Spinal cord injury results in a massive loss of neurons, and thus of function. We recently reported that passive transfer of autoimmune T cells directed against myelin-associated antigens provides acutely damaged spinal cords with effective neuroprotection. The therapeutic time window for the passive transfer of T cells was found to be at least 1 week. Here we show that posttraumatic T cell-based active vaccination is also neuroprotective. Immunization with myelin-associated antigens such as myelin basic protein (MBP) significantly promoted recovery after spinal cord contusion injury in the rat model. To reduce the risk of autoimmune disease while retaining the benefit of the immunization, we vaccinated the rats immediately after severe incomplete spinal cord injury with MBP-derived altered peptide ligands. Immunization with these peptides resulted in significant protection from neuronal loss and thus in a reduced extent of paralysis, assessed by an open-field behavioral test. Retrograde labeling of the rubrospinal tracts and magnetic resonance imaging supported the behavioral results. Further optimization of nonpathogenic myelin-derived peptides can be expected to lead the way to the development of an effective therapeutic vaccination protocol as a strategy for the prevention of total paralysis after incomplete spinal cord injury.

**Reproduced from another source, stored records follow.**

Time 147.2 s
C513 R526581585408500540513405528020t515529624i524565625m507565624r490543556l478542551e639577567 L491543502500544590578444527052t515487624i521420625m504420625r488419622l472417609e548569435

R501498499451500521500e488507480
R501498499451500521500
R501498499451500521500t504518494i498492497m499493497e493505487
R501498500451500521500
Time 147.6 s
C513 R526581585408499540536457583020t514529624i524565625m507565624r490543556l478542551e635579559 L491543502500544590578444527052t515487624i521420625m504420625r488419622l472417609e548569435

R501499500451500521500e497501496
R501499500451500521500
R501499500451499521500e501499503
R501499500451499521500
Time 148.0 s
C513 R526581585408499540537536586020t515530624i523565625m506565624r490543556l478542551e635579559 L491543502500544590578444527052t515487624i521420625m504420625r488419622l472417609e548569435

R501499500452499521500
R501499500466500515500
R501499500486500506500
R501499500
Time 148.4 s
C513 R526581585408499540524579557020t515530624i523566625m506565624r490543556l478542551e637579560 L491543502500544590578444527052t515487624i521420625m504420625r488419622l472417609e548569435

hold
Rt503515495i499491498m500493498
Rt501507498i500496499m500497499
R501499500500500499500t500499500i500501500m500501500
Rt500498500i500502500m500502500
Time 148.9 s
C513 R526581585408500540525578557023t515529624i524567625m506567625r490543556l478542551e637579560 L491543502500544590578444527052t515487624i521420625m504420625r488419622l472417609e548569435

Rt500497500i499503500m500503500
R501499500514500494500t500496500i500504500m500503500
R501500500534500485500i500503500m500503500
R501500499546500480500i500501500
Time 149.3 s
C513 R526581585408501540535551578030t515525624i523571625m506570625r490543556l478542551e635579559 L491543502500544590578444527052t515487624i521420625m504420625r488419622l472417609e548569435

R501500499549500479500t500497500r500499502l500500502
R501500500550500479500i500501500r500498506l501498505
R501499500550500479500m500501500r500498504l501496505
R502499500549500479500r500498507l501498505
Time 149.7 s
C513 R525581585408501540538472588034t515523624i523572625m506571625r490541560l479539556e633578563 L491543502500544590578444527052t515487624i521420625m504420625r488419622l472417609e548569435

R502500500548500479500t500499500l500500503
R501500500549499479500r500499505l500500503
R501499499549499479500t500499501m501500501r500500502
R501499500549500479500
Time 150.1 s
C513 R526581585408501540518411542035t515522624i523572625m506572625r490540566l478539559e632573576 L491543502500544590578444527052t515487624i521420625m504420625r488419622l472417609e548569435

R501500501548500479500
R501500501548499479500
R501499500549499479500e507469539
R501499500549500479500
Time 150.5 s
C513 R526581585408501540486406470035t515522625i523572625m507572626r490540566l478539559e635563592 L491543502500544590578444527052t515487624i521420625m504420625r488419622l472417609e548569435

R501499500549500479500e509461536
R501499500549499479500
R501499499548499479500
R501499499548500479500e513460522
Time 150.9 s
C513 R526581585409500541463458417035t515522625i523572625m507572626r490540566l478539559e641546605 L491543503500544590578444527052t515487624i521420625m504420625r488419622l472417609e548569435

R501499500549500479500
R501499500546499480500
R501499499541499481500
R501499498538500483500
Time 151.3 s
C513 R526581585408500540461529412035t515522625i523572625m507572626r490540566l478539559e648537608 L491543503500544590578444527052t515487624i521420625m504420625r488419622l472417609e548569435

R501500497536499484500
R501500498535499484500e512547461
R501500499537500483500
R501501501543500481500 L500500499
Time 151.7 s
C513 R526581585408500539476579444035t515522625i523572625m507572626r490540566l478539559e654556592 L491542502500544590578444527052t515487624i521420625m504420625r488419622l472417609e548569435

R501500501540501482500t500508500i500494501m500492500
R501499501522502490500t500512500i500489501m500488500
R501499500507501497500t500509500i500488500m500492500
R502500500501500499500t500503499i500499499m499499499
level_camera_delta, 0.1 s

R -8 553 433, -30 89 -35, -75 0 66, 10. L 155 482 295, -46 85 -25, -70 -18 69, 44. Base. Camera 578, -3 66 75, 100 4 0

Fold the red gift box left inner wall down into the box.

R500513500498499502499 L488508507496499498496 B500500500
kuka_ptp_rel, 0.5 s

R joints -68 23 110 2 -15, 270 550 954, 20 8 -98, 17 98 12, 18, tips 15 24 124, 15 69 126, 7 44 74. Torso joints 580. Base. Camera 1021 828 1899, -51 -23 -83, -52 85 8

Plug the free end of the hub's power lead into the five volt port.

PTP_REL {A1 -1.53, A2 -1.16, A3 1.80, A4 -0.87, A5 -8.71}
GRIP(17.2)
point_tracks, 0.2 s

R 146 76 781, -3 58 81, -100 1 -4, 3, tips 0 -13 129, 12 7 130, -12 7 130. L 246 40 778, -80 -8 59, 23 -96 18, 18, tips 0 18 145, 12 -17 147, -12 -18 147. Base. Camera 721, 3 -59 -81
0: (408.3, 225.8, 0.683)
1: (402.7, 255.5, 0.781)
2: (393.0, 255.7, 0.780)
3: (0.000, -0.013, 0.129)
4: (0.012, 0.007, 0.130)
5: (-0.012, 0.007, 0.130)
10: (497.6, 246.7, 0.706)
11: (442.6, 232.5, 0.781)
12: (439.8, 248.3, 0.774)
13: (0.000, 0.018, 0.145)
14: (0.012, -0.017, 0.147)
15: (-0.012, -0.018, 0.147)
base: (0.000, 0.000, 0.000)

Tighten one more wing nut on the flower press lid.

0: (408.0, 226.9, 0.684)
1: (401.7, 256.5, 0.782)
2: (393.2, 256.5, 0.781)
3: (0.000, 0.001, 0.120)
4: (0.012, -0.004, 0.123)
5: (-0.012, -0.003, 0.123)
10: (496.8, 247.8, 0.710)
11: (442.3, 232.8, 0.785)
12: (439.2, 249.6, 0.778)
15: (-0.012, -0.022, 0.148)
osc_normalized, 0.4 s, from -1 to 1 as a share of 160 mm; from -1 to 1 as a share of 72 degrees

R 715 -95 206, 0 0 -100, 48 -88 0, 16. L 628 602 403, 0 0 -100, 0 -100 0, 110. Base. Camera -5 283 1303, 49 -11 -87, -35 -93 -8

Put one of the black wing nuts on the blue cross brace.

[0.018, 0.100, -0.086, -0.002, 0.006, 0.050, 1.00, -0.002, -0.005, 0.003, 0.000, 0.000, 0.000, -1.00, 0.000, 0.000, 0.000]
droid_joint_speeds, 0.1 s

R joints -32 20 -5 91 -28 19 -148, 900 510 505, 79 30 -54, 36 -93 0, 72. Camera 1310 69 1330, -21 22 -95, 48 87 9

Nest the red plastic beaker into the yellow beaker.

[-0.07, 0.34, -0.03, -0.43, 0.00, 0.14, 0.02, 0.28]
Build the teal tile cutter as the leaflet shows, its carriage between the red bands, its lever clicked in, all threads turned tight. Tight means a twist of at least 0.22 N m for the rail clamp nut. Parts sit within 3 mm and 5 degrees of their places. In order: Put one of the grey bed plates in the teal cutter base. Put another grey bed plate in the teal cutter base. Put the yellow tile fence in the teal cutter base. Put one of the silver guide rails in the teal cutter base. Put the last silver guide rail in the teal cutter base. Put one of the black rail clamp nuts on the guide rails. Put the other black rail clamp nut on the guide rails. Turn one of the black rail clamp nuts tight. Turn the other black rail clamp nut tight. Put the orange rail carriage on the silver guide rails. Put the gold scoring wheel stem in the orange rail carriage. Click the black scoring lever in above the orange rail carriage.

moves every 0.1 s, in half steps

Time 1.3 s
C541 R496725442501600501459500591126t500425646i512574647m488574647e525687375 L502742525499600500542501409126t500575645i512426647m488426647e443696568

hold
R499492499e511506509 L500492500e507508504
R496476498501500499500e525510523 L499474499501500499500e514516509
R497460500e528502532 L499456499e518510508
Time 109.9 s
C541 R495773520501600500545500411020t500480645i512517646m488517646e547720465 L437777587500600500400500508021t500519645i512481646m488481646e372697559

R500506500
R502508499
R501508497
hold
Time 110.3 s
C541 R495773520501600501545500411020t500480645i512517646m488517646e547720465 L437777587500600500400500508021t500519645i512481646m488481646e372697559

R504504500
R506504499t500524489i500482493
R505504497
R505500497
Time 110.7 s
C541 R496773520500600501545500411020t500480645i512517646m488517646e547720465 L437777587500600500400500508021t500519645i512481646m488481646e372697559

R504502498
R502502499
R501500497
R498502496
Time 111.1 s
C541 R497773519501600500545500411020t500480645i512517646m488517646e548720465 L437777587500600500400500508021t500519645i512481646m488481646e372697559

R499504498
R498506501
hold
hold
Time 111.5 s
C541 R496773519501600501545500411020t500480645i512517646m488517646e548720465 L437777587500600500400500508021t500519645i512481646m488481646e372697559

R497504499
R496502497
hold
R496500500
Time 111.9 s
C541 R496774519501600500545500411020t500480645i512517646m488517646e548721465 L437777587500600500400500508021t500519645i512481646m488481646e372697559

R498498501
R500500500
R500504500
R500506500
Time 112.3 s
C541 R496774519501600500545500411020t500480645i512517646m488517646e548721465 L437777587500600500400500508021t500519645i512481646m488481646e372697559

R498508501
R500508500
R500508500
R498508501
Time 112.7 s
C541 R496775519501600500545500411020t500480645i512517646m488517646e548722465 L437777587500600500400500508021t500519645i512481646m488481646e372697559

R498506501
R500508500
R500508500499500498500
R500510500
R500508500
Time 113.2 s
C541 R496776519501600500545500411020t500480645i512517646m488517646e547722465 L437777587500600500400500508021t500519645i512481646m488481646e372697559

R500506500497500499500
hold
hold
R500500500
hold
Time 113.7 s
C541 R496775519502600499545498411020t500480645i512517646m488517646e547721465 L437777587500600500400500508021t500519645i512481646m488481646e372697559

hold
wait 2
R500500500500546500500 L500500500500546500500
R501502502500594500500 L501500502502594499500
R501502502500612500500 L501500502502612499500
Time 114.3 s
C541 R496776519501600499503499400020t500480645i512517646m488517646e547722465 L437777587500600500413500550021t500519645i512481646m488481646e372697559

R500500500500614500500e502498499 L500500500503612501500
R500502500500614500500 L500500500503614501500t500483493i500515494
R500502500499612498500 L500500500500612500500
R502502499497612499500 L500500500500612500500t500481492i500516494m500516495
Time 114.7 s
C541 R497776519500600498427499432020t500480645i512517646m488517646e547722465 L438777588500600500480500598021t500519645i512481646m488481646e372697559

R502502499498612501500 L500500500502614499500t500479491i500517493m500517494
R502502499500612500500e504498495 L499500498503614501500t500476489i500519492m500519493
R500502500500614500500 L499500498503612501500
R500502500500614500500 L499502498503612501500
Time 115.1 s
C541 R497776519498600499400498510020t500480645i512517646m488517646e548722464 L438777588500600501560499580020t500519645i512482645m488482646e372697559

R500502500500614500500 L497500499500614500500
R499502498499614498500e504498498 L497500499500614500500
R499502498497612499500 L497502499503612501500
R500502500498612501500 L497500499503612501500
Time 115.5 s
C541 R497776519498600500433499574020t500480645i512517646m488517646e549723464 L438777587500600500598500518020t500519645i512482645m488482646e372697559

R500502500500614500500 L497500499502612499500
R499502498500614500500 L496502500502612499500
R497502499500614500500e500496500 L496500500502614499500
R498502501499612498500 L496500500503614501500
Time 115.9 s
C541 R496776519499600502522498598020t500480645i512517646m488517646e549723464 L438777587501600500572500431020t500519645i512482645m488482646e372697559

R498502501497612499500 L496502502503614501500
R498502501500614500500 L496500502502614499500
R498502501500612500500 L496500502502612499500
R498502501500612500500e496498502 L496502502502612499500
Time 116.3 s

机译:脊髓损伤会导致神经元的大量丧失,从而丧失功能。我们最近报道了针对髓鞘相关抗原的自身免疫性T细胞的被动转移为急性损伤的脊髓提供了有效的神经保护。发现 T 细胞被动转移的治疗时间窗口至少为 1 周。在这里,我们表明基于创伤后T细胞的主动疫苗接种也具有神经保护作用。在大鼠模型中,髓鞘相关抗原(如髓鞘碱性蛋白 (MBP))免疫显着促进了脊髓挫伤后的恢复。为了降低自身免疫性疾病的风险,同时保留免疫接种的益处,我们在严重不完全脊髓损伤后立即用MBP衍生的改变肽配体给大鼠接种疫苗。通过开放场行为测试评估,用这些肽进行免疫可显着防止神经元丢失,从而减少瘫痪程度。红脊髓束的逆行标记和磁共振成像支持行为结果。预计非致病性髓鞘衍生肽的进一步优化将引领开发有效的治疗性疫苗接种方案,作为预防不完全脊髓损伤后完全瘫痪的策略。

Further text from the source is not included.